Менее чем через полчаса на руку были наложены швы, и они уже возвращались домой. Она снова молчала. В горле стоял комок, и, если бы не это, из ее глаз уже текли бы потоки слез.
– Нормально себя чувствуешь? – встревоженно спросил Кристиан, стараясь придать легкость своему тону.
Эта встревоженность заставила еще сильнее сжаться ее горло, но ей удалось выдавить из себя:
– Ага.
– Сильно болит? – через несколько минут спросил он.
– Еще действует наркоз, – ответила она, жалея о том, что никакой наркоз не мог смягчить душевную боль. Ее мозг работал с удивительной ясностью, воспроизводя картины, которые она не желала видеть.
– Проголодалась? – спросил он еще через некоторое время.
Лаура покачала головой.

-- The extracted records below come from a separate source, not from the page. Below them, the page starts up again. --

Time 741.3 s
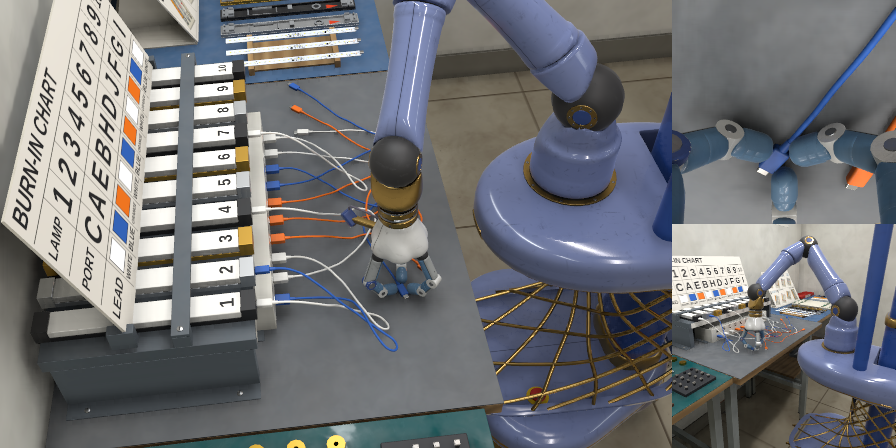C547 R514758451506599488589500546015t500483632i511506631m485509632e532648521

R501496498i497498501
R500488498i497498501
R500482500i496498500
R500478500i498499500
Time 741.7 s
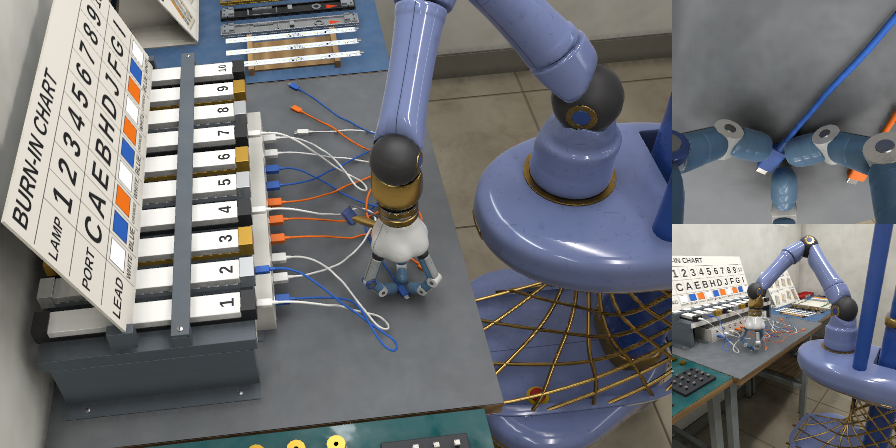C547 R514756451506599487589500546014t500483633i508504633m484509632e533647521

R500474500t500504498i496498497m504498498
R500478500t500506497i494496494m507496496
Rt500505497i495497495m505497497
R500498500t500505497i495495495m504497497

Когда они затормозили у дома, прошли через гараж на кухню и запах пищи ударил ей в нос, она поняла, что не сможет съесть ни кусочка.

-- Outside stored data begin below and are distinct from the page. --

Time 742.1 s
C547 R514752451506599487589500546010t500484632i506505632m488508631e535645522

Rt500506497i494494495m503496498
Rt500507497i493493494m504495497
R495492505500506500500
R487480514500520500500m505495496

Заверив перепуганную Дебру, что с ней все в порядке, она извинилась и поднялась наверх в спальню. Скинув лишь тапочки, она отогнула край покрывала, забралась под него, натянула его до подбородка и только тогда дала волю слезам, которые давно рвались наружу.

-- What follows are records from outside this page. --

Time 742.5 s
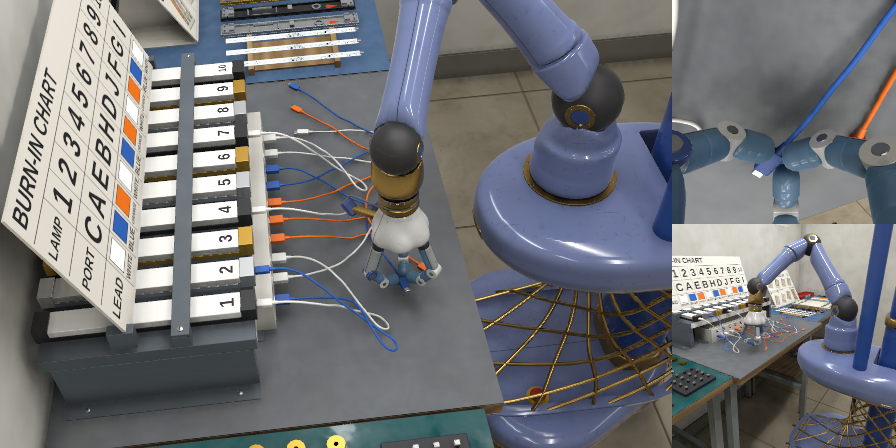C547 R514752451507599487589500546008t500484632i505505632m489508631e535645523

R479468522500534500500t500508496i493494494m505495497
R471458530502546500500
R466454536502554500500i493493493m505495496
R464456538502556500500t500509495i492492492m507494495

В таком состоянии ее и нашел Кристиан. Еще в больнице он видел, как ее глаза все время наполняются слезами, и понимал, что они не имеют никакого отношения к ее руке, но связаны со всем остальным, происшедшим в ее жизни. Он также понимал, что она не позволит себе плакать в присутствии других, – она была слишком горда и независима.
Кристиану были знакомы эти чувства. Гордость и независимость составляли основные черты его личности. Но, кроме этого, ему была свойственна и решительность. Когда в начале дня он въезжал в Нортгемптон, то не предполагал увидеть и половины того, что увидел: он был потрясен степенью отчаяния Лауры. Он еще не вполне понимал, что с ней произошло, но был твердо намерен не покидать ее, не выяснив этого. А пока он собирался помочь ей. Это тоже было ему свойственно – он всегда помогал своим друзьям. Он был бы рад помочь и своей семье, если бы не был отринут ею с девятилетнего возраста. И он сам позволил своим родственникам сделать это. Он подыгрывал им, давал повод думать о нем плохо. Таким образом он ограждал себя от причиняемой ему боли. Но сейчас он вел себя иначе.
Именно поэтому, когда Лаура вскрикивала между всхлипами: «Оставь меня в покое, пожалуйста, Кристиан, оставь меня!» – он скинул ботинки и залез в кровать. Опершись о спинку, он заключил Лауру в объятия и крепко прижал к себе. Он гладил ее по спине, убирал с лица волосы и нежно ласкал, пока она не уснула, устав от рыданий.
20
На следующее утро Скотту было предъявлено обвинение. Он заявил о своей невиновности и был отпущен под собственную ответственность, хотя и не без сопротивления со стороны помощника окружного прокурора, утверждавшего, что семейные традиции предполагают возможность побега Скотта до суда. Дафна настаивала на том, что такое утверждение абсолютно абсурдно, учитывая возраст Скотта, отсутствие криминального прошлого, учебу в Пенне и положение его матери в обществе, и судья согласился с ней.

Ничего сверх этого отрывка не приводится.